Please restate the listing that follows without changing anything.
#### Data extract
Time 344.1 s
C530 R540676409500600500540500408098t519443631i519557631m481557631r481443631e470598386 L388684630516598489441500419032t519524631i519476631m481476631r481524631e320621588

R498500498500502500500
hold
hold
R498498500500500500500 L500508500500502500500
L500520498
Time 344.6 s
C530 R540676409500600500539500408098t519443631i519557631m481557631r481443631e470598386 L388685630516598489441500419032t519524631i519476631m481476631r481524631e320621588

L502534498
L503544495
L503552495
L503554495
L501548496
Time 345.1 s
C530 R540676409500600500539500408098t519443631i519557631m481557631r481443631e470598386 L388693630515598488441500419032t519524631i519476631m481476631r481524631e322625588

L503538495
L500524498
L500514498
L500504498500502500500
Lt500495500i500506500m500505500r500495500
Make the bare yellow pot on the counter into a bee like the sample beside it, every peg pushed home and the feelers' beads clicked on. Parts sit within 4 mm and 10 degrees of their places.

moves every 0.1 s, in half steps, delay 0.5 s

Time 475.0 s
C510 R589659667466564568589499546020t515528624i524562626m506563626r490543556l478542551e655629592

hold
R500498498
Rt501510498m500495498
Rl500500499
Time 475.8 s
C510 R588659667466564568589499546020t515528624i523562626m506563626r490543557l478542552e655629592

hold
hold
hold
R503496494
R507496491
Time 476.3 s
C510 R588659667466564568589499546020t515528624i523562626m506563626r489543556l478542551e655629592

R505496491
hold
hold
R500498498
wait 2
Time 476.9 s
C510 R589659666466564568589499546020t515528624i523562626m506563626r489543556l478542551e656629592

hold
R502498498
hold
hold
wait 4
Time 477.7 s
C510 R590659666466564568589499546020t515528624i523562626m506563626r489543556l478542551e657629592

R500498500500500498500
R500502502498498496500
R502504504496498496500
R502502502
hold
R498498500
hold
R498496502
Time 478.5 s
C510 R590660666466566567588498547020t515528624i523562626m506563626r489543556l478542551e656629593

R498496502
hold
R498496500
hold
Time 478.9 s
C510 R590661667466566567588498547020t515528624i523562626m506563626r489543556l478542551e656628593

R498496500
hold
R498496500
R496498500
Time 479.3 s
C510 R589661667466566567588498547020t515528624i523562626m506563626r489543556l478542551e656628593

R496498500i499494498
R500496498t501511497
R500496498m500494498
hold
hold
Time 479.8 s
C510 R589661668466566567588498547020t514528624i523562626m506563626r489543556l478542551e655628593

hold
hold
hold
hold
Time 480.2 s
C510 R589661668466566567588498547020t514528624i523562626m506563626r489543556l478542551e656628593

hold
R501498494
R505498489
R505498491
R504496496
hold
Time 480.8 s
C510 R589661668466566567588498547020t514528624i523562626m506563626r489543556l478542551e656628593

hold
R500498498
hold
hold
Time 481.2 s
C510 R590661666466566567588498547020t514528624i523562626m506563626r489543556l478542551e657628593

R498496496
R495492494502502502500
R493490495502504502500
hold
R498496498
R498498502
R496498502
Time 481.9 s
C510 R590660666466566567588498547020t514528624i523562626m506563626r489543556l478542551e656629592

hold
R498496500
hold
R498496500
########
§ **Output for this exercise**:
Time 344.1 s
C530 R540676409500600500540500408098t519443631i519557631m481557631r481443631e470598386 L388684630516598489441500419032t519524631i519476631m481476631r481524631e320621588

R498500498500502500500
hold
hold
R498498500500500500500 L500508500500502500500
L500520498
Time 344.6 s
C530 R540676409500600500539500408098t519443631i519557631m481557631r481443631e470598386 L388685630516598489441500419032t519524631i519476631m481476631r481524631e320621588

L502534498
L503544495
L503552495
L503554495
L501548496
Time 345.1 s
C530 R540676409500600500539500408098t519443631i519557631m481557631r481443631e470598386 L388693630515598488441500419032t519524631i519476631m481476631r481524631e322625588

L503538495
L500524498
L500514498
L500504498500502500500
Lt500495500i500506500m500505500r500495500
Make the bare yellow pot on the counter into a bee like the sample beside it, every peg pushed home and the feelers' beads clicked on. Parts sit within 4 mm and 10 degrees of their places.

moves every 0.1 s, in half steps, delay 0.5 s

Time 475.0 s
C510 R589659667466564568589499546020t515528624i524562626m506563626r490543556l478542551e655629592

hold
R500498498
Rt501510498m500495498
Rl500500499
Time 475.8 s
C510 R588659667466564568589499546020t515528624i523562626m506563626r490543557l478542552e655629592

hold
hold
hold
R503496494
R507496491
Time 476.3 s
C510 R588659667466564568589499546020t515528624i523562626m506563626r489543556l478542551e655629592

R505496491
hold
hold
R500498498
wait 2
Time 476.9 s
C510 R589659666466564568589499546020t515528624i523562626m506563626r489543556l478542551e656629592

hold
R502498498
hold
hold
wait 4
Time 477.7 s
C510 R590659666466564568589499546020t515528624i523562626m506563626r489543556l478542551e657629592

R500498500500500498500
R500502502498498496500
R502504504496498496500
R502502502
hold
R498498500
hold
R498496502
Time 478.5 s
C510 R590660666466566567588498547020t515528624i523562626m506563626r489543556l478542551e656629593

R498496502
hold
R498496500
hold
Time 478.9 s
C510 R590661667466566567588498547020t515528624i523562626m506563626r489543556l478542551e656628593

R498496500
hold
R498496500
R496498500
Time 479.3 s
C510 R589661667466566567588498547020t515528624i523562626m506563626r489543556l478542551e656628593

R496498500i499494498
R500496498t501511497
R500496498m500494498
hold
hold
Time 479.8 s
C510 R589661668466566567588498547020t514528624i523562626m506563626r489543556l478542551e655628593

hold
hold
hold
hold
Time 480.2 s
C510 R589661668466566567588498547020t514528624i523562626m506563626r489543556l478542551e656628593

hold
R501498494
R505498489
R505498491
R504496496
hold
Time 480.8 s
C510 R589661668466566567588498547020t514528624i523562626m506563626r489543556l478542551e656628593

hold
R500498498
hold
hold
Time 481.2 s
C510 R590661666466566567588498547020t514528624i523562626m506563626r489543556l478542551e657628593

R498496496
R495492494502502502500
R493490495502504502500
hold
R498496498
R498498502
R496498502
Time 481.9 s
C510 R590660666466566567588498547020t514528624i523562626m506563626r489543556l478542551e656629592

hold
R498496500
hold
R498496500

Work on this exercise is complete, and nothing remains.